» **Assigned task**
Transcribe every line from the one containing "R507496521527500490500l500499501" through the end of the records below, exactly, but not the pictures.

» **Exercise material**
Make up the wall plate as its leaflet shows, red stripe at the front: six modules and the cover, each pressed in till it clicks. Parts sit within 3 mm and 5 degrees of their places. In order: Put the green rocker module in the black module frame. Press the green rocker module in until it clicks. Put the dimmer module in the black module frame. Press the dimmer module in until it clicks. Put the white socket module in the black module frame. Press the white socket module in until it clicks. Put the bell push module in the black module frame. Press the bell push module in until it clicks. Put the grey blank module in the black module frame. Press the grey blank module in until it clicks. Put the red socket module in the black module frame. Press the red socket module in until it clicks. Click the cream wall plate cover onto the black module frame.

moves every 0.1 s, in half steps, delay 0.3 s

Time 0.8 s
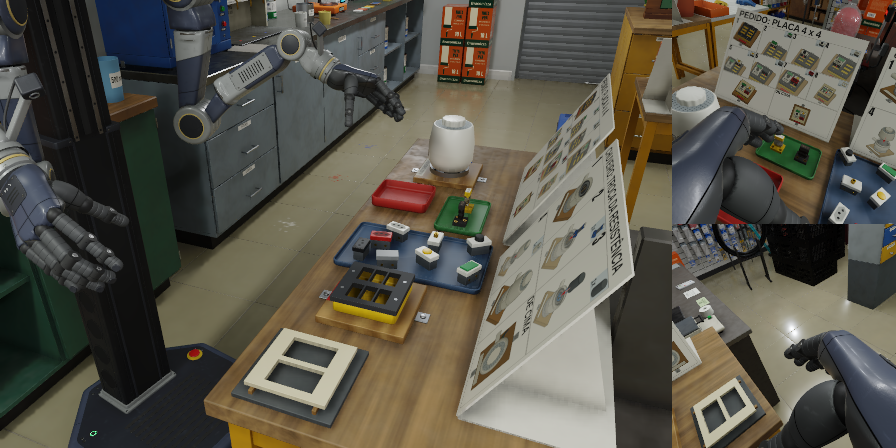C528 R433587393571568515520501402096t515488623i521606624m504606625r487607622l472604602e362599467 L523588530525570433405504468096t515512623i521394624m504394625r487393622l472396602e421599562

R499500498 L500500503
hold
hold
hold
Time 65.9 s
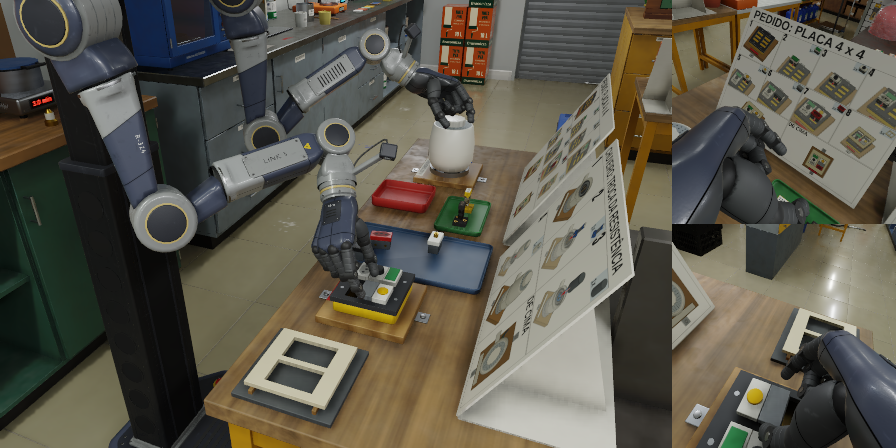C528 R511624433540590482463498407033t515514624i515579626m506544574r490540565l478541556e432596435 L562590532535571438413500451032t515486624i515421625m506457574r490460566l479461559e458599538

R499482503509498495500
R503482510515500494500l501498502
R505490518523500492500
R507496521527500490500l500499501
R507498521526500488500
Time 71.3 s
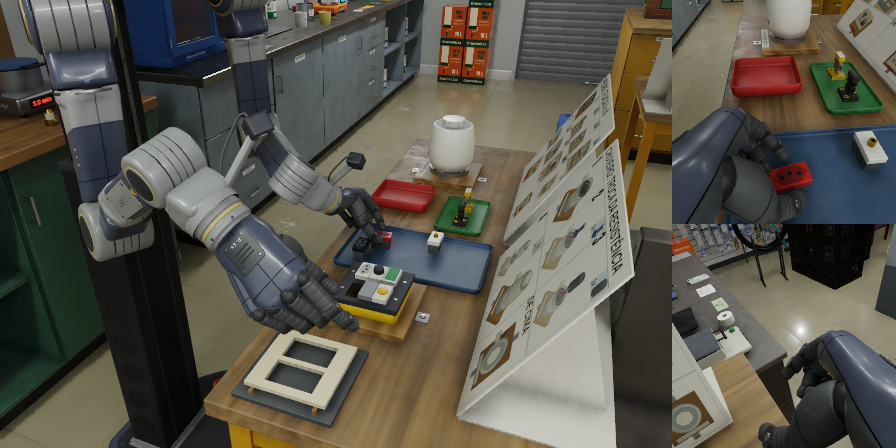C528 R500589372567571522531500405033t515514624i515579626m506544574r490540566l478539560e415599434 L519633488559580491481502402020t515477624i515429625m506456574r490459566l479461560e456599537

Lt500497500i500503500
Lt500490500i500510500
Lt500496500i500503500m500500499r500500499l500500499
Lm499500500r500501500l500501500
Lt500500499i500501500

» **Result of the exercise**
R507496521527500490500l500499501
R507498521526500488500
Time 71.3 s
C528 R500589372567571522531500405033t515514624i515579626m506544574r490540566l478539560e415599434 L519633488559580491481502402020t515477624i515429625m506456574r490459566l479461560e456599537

Lt500497500i500503500
Lt500490500i500510500
Lt500496500i500503500m500500499r500500499l500500499
Lm499500500r500501500l500501500
Lt500500499i500501500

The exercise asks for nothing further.